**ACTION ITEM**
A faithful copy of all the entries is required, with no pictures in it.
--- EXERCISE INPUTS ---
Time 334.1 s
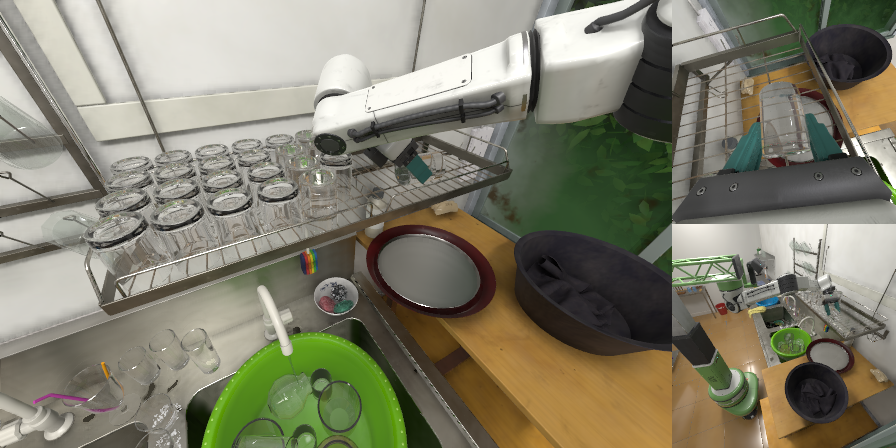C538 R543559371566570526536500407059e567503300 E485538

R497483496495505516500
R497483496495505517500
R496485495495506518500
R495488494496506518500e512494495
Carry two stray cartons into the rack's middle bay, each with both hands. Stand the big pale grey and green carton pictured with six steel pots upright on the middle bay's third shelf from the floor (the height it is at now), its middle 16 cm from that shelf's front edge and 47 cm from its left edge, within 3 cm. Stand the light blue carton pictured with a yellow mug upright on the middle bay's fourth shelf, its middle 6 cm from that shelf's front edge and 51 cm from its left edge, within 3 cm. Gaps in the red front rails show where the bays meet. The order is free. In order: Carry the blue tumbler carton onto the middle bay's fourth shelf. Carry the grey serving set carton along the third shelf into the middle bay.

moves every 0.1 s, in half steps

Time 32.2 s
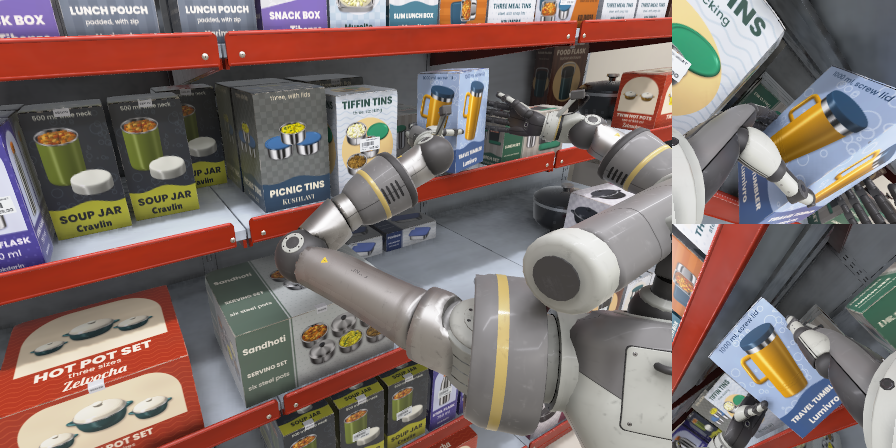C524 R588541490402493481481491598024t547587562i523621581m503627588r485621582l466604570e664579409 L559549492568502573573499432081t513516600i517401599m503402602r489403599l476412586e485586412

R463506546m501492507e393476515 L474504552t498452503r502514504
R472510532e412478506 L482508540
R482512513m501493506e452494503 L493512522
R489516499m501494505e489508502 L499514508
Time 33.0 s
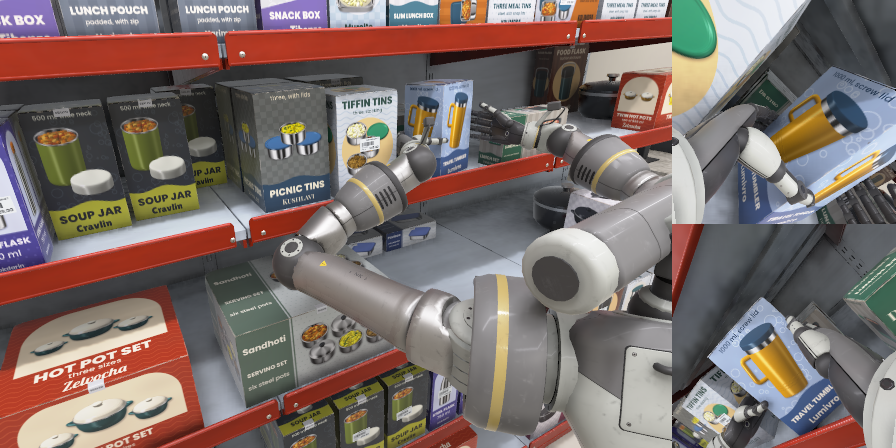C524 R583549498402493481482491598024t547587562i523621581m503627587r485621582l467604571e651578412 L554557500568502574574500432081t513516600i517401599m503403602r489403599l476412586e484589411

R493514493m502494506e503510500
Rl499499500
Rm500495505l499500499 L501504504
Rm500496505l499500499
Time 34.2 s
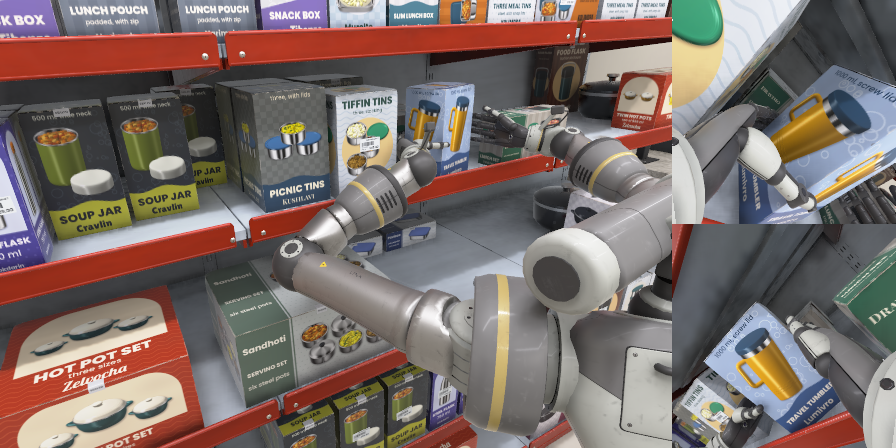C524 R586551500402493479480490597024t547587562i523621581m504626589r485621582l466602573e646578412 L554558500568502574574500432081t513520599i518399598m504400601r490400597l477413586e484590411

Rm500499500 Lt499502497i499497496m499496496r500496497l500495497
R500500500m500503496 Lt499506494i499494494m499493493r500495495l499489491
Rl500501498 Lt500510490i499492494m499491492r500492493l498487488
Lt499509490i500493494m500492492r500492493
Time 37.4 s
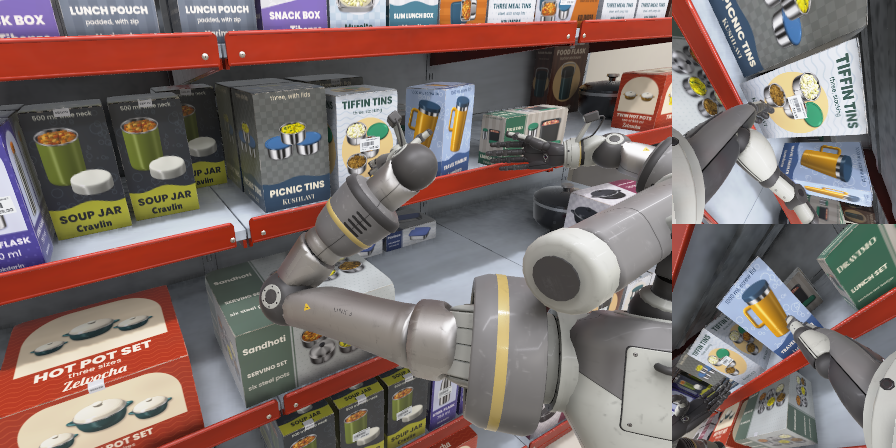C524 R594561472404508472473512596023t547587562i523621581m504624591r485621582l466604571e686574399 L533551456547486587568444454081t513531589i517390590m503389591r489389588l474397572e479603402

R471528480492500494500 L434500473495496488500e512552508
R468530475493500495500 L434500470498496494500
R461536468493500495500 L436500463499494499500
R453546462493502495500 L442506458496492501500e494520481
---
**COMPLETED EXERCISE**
Time 334.1 s
C538 R543559371566570526536500407059e567503300 E485538

R497483496495505516500
R497483496495505517500
R496485495495506518500
R495488494496506518500e512494495
Carry two stray cartons into the rack's middle bay, each with both hands. Stand the big pale grey and green carton pictured with six steel pots upright on the middle bay's third shelf from the floor (the height it is at now), its middle 16 cm from that shelf's front edge and 47 cm from its left edge, within 3 cm. Stand the light blue carton pictured with a yellow mug upright on the middle bay's fourth shelf, its middle 6 cm from that shelf's front edge and 51 cm from its left edge, within 3 cm. Gaps in the red front rails show where the bays meet. The order is free. In order: Carry the blue tumbler carton onto the middle bay's fourth shelf. Carry the grey serving set carton along the third shelf into the middle bay.

moves every 0.1 s, in half steps

Time 32.2 s
C524 R588541490402493481481491598024t547587562i523621581m503627588r485621582l466604570e664579409 L559549492568502573573499432081t513516600i517401599m503402602r489403599l476412586e485586412

R463506546m501492507e393476515 L474504552t498452503r502514504
R472510532e412478506 L482508540
R482512513m501493506e452494503 L493512522
R489516499m501494505e489508502 L499514508
Time 33.0 s
C524 R583549498402493481482491598024t547587562i523621581m503627587r485621582l467604571e651578412 L554557500568502574574500432081t513516600i517401599m503403602r489403599l476412586e484589411

R493514493m502494506e503510500
Rl499499500
Rm500495505l499500499 L501504504
Rm500496505l499500499
Time 34.2 s
C524 R586551500402493479480490597024t547587562i523621581m504626589r485621582l466602573e646578412 L554558500568502574574500432081t513520599i518399598m504400601r490400597l477413586e484590411

Rm500499500 Lt499502497i499497496m499496496r500496497l500495497
R500500500m500503496 Lt499506494i499494494m499493493r500495495l499489491
Rl500501498 Lt500510490i499492494m499491492r500492493l498487488
Lt499509490i500493494m500492492r500492493
Time 37.4 s
C524 R594561472404508472473512596023t547587562i523621581m504624591r485621582l466604571e686574399 L533551456547486587568444454081t513531589i517390590m503389591r489389588l474397572e479603402

R471528480492500494500 L434500473495496488500e512552508
R468530475493500495500 L434500470498496494500
R461536468493500495500 L436500463499494499500
R453546462493502495500 L442506458496492501500e494520481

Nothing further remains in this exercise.